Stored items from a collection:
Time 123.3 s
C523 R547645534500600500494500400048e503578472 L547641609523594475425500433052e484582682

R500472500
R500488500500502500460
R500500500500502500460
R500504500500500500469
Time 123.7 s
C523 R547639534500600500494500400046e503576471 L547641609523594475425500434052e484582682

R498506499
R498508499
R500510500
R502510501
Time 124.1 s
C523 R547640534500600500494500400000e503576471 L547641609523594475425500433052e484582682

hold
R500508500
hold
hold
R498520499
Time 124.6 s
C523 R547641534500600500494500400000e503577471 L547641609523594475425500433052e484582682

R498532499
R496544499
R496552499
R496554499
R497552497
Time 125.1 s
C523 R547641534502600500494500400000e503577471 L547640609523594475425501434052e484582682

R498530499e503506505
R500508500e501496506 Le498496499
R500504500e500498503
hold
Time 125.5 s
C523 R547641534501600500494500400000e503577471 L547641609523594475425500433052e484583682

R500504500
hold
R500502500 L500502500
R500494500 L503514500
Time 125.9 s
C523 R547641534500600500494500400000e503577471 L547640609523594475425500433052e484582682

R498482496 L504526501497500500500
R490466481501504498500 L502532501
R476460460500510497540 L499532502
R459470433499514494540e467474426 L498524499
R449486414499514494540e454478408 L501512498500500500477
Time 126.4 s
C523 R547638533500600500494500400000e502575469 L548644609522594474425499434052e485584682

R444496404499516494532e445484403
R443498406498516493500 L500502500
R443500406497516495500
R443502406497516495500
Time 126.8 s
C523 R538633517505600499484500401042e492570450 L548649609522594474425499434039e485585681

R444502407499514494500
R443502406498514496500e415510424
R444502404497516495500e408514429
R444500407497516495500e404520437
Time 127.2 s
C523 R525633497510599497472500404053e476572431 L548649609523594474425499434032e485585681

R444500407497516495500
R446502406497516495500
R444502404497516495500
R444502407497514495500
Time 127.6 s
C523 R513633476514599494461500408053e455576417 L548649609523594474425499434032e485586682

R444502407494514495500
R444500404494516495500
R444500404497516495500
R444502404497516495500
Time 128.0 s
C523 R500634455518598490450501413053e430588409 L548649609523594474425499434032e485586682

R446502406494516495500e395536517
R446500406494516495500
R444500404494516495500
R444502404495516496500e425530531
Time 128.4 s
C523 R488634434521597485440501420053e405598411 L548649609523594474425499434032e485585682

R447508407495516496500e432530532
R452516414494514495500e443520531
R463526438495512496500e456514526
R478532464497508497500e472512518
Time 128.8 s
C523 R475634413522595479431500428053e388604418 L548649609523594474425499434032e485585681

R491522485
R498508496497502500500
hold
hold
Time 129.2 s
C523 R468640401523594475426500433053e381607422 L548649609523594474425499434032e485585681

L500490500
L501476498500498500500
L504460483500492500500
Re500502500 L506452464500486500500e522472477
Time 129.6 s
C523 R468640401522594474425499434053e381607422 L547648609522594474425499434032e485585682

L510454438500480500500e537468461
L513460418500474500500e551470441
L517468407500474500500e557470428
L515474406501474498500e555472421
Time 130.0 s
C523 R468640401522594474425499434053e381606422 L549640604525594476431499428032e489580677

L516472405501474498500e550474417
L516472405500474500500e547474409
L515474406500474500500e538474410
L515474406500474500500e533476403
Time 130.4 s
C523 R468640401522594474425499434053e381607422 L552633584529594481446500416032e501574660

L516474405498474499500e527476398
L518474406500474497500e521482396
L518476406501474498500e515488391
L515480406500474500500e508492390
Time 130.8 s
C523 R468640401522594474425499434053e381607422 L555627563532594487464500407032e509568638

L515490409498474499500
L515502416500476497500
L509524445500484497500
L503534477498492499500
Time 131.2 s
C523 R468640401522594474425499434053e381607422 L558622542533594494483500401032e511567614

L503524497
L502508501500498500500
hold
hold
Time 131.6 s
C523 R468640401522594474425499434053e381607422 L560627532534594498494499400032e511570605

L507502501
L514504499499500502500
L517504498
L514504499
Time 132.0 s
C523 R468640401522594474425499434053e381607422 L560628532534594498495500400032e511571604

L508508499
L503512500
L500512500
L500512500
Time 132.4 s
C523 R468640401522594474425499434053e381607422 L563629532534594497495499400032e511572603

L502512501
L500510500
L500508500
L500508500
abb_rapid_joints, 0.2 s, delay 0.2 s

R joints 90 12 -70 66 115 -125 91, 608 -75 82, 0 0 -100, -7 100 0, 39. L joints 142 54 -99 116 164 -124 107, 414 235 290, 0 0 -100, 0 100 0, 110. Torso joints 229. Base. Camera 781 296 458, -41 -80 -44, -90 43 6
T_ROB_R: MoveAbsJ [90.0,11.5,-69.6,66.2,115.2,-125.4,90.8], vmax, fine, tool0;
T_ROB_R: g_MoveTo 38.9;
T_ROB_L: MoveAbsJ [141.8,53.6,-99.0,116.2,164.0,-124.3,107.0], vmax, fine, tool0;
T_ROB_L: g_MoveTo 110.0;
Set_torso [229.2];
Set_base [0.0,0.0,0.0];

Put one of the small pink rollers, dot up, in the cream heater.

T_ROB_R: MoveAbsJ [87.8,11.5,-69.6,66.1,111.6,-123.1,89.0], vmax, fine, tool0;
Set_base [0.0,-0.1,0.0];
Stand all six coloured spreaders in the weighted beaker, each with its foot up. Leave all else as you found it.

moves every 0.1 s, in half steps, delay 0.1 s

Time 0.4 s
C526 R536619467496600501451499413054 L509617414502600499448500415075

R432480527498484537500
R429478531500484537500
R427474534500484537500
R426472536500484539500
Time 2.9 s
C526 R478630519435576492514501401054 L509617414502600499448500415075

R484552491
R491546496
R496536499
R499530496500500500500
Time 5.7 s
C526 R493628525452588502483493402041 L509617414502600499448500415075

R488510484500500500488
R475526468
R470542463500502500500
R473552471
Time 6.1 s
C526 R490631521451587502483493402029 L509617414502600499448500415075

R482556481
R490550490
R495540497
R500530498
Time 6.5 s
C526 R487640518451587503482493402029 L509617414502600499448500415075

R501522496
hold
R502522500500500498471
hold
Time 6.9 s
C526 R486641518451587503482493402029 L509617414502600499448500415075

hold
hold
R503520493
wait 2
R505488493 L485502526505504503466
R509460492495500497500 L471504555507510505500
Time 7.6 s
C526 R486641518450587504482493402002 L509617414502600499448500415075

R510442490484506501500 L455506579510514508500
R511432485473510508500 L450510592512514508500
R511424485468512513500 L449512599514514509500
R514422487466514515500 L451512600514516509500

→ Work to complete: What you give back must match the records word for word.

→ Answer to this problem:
Time 123.3 s
C523 R547645534500600500494500400048e503578472 L547641609523594475425500433052e484582682

R500472500
R500488500500502500460
R500500500500502500460
R500504500500500500469
Time 123.7 s
C523 R547639534500600500494500400046e503576471 L547641609523594475425500434052e484582682

R498506499
R498508499
R500510500
R502510501
Time 124.1 s
C523 R547640534500600500494500400000e503576471 L547641609523594475425500433052e484582682

hold
R500508500
hold
hold
R498520499
Time 124.6 s
C523 R547641534500600500494500400000e503577471 L547641609523594475425500433052e484582682

R498532499
R496544499
R496552499
R496554499
R497552497
Time 125.1 s
C523 R547641534502600500494500400000e503577471 L547640609523594475425501434052e484582682

R498530499e503506505
R500508500e501496506 Le498496499
R500504500e500498503
hold
Time 125.5 s
C523 R547641534501600500494500400000e503577471 L547641609523594475425500433052e484583682

R500504500
hold
R500502500 L500502500
R500494500 L503514500
Time 125.9 s
C523 R547641534500600500494500400000e503577471 L547640609523594475425500433052e484582682

R498482496 L504526501497500500500
R490466481501504498500 L502532501
R476460460500510497540 L499532502
R459470433499514494540e467474426 L498524499
R449486414499514494540e454478408 L501512498500500500477
Time 126.4 s
C523 R547638533500600500494500400000e502575469 L548644609522594474425499434052e485584682

R444496404499516494532e445484403
R443498406498516493500 L500502500
R443500406497516495500
R443502406497516495500
Time 126.8 s
C523 R538633517505600499484500401042e492570450 L548649609522594474425499434039e485585681

R444502407499514494500
R443502406498514496500e415510424
R444502404497516495500e408514429
R444500407497516495500e404520437
Time 127.2 s
C523 R525633497510599497472500404053e476572431 L548649609523594474425499434032e485585681

R444500407497516495500
R446502406497516495500
R444502404497516495500
R444502407497514495500
Time 127.6 s
C523 R513633476514599494461500408053e455576417 L548649609523594474425499434032e485586682

R444502407494514495500
R444500404494516495500
R444500404497516495500
R444502404497516495500
Time 128.0 s
C523 R500634455518598490450501413053e430588409 L548649609523594474425499434032e485586682

R446502406494516495500e395536517
R446500406494516495500
R444500404494516495500
R444502404495516496500e425530531
Time 128.4 s
C523 R488634434521597485440501420053e405598411 L548649609523594474425499434032e485585682

R447508407495516496500e432530532
R452516414494514495500e443520531
R463526438495512496500e456514526
R478532464497508497500e472512518
Time 128.8 s
C523 R475634413522595479431500428053e388604418 L548649609523594474425499434032e485585681

R491522485
R498508496497502500500
hold
hold
Time 129.2 s
C523 R468640401523594475426500433053e381607422 L548649609523594474425499434032e485585681

L500490500
L501476498500498500500
L504460483500492500500
Re500502500 L506452464500486500500e522472477
Time 129.6 s
C523 R468640401522594474425499434053e381607422 L547648609522594474425499434032e485585682

L510454438500480500500e537468461
L513460418500474500500e551470441
L517468407500474500500e557470428
L515474406501474498500e555472421
Time 130.0 s
C523 R468640401522594474425499434053e381606422 L549640604525594476431499428032e489580677

L516472405501474498500e550474417
L516472405500474500500e547474409
L515474406500474500500e538474410
L515474406500474500500e533476403
Time 130.4 s
C523 R468640401522594474425499434053e381607422 L552633584529594481446500416032e501574660

L516474405498474499500e527476398
L518474406500474497500e521482396
L518476406501474498500e515488391
L515480406500474500500e508492390
Time 130.8 s
C523 R468640401522594474425499434053e381607422 L555627563532594487464500407032e509568638

L515490409498474499500
L515502416500476497500
L509524445500484497500
L503534477498492499500
Time 131.2 s
C523 R468640401522594474425499434053e381607422 L558622542533594494483500401032e511567614

L503524497
L502508501500498500500
hold
hold
Time 131.6 s
C523 R468640401522594474425499434053e381607422 L560627532534594498494499400032e511570605

L507502501
L514504499499500502500
L517504498
L514504499
Time 132.0 s
C523 R468640401522594474425499434053e381607422 L560628532534594498495500400032e511571604

L508508499
L503512500
L500512500
L500512500
Time 132.4 s
C523 R468640401522594474425499434053e381607422 L563629532534594497495499400032e511572603

L502512501
L500510500
L500508500
L500508500
abb_rapid_joints, 0.2 s, delay 0.2 s

R joints 90 12 -70 66 115 -125 91, 608 -75 82, 0 0 -100, -7 100 0, 39. L joints 142 54 -99 116 164 -124 107, 414 235 290, 0 0 -100, 0 100 0, 110. Torso joints 229. Base. Camera 781 296 458, -41 -80 -44, -90 43 6
T_ROB_R: MoveAbsJ [90.0,11.5,-69.6,66.2,115.2,-125.4,90.8], vmax, fine, tool0;
T_ROB_R: g_MoveTo 38.9;
T_ROB_L: MoveAbsJ [141.8,53.6,-99.0,116.2,164.0,-124.3,107.0], vmax, fine, tool0;
T_ROB_L: g_MoveTo 110.0;
Set_torso [229.2];
Set_base [0.0,0.0,0.0];

Put one of the small pink rollers, dot up, in the cream heater.

T_ROB_R: MoveAbsJ [87.8,11.5,-69.6,66.1,111.6,-123.1,89.0], vmax, fine, tool0;
Set_base [0.0,-0.1,0.0];
Stand all six coloured spreaders in the weighted beaker, each with its foot up. Leave all else as you found it.

moves every 0.1 s, in half steps, delay 0.1 s

Time 0.4 s
C526 R536619467496600501451499413054 L509617414502600499448500415075

R432480527498484537500
R429478531500484537500
R427474534500484537500
R426472536500484539500
Time 2.9 s
C526 R478630519435576492514501401054 L509617414502600499448500415075

R484552491
R491546496
R496536499
R499530496500500500500
Time 5.7 s
C526 R493628525452588502483493402041 L509617414502600499448500415075

R488510484500500500488
R475526468
R470542463500502500500
R473552471
Time 6.1 s
C526 R490631521451587502483493402029 L509617414502600499448500415075

R482556481
R490550490
R495540497
R500530498
Time 6.5 s
C526 R487640518451587503482493402029 L509617414502600499448500415075

R501522496
hold
R502522500500500498471
hold
Time 6.9 s
C526 R486641518451587503482493402029 L509617414502600499448500415075

hold
hold
R503520493
wait 2
R505488493 L485502526505504503466
R509460492495500497500 L471504555507510505500
Time 7.6 s
C526 R486641518450587504482493402002 L509617414502600499448500415075

R510442490484506501500 L455506579510514508500
R511432485473510508500 L450510592512514508500
R511424485468512513500 L449512599514514509500
R514422487466514515500 L451512600514516509500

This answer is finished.